What actually happened?

Between 1992 and 2000, the U.S. economy produced the longest sustained economic expansion in U.S. history. It created more than 18 million new jobs, the highest level of job creation ever recorded. Inflation fell to 2.5% per year compared to the 4.7% average over the prior 12 years.

Real interest rates fell by over 40% producing the greatest housing boom ever. Overall economic growth averaged 4.0% per year compared to 2.8% average growth over the 12 years of the Reagan/Bush administrations. Most impressively, Clinton reversed the mammoth deficits of the Supply Side years, turning them into surpluses.

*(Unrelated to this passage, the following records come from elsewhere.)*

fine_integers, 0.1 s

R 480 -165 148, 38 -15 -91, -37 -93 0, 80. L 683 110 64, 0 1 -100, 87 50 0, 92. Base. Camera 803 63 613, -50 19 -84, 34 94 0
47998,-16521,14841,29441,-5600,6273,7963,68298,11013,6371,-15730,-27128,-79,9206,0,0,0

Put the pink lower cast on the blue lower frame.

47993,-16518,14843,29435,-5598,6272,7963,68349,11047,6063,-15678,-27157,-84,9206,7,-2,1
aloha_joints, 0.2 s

He used these surpluses to begin paying down the national debt.

By virtually every meaningful measure-employment, growth, inflation, interest rates, investment, deficits and debt-the economy performed better once the Supply Side experiment was terminated and replaced with a more honest economic policy where we actually pay our bills as we go.

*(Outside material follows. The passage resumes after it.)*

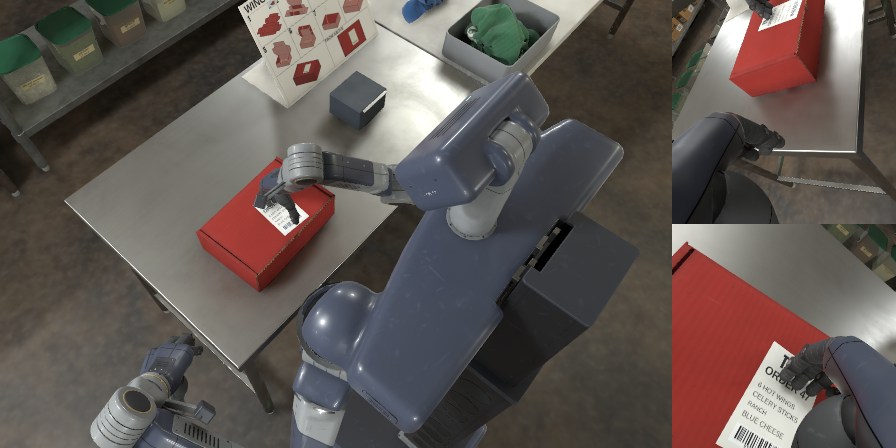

This might all be ancient history if the specter of Supply Side economics had not reared its ugly head again once Bush II took office. In selling his $1.6 trillion tax cut-half of which went to the wealthiest 1% of Americans-Bush promised in 2001 that it would produce 800,000 new jobs. In fact, by 2003 the economy had already lost 2.7 million jobs - the worst economic performance since the Great Depression.

The effects of Bush’s tax cut on the deficit and debt were exactly what we would expect having seen Reagan’s results - only worse. Bush inherited from Clinton a fiscal surplus of $127 billion.  In his first year alone he turned that into a deficit of $158 billion. 

#3 - THE WINDS OF WAR

War spending falls behind tax cuts and prescription drug benefits for seniors as contributors to the $14.3 trillion federal debt. The Pentagon's base budget has grown every year for the past 14 years, marking the longest sustained growth period in U.S. history, but it seems clear that that era is ending.

Since the U.S. government issued war bonds to help finance World War II, Washington has asked taxpayers to shoulder less and less of a burden in times of conflict. In the early 1950s Congress raised taxes by 4 percent of the gross domestic product to pay for the Korean War; in 1968, during the Vietnam War, a tax was imposed to raise revenue by about 1 percent of GDP.

No such mechanism was imposed by the Bush Administration for Iraq or Afghanistan, and in the early years of the wars Congress didn't even demand a true accounting of war spending, giving the military whatever it needed.

To be sure, the costs of war are staggering.

According to Defense Department figures, by the end of April 2011 the wars in Iraq and Afghanistan - including everything from personnel and equipment to training Iraqi and Afghan security forces and deploying intelligence-gathering drones - had cost an average of $9.7 billion a month, with roughly two-thirds going to Afghanistan. That total is roughly the entire annual budget for the Environmental Protection Agency.

To compare, it would take the State Department - with its annual budget of $27.4 billion - more than four months to spend that amount. NASA could have launched its final shuttle mission in July, which cost $1.5 billion, six times for what the Pentagon is allotted to spend each month in those two wars.

What about Medicare Part D, President George W. Bush's 2003 expansion of prescription drug benefits for seniors, which cost a Congressional Budget Office-estimated $385 billion over 10 years? The Pentagon spends that in Iraq and Afghanistan in about 40 months.


To those bitching about the fact that what’s going on right now is “Obama’s doing”, get over it.  The toilet in the Capitol was already spewing feces years before he got to town.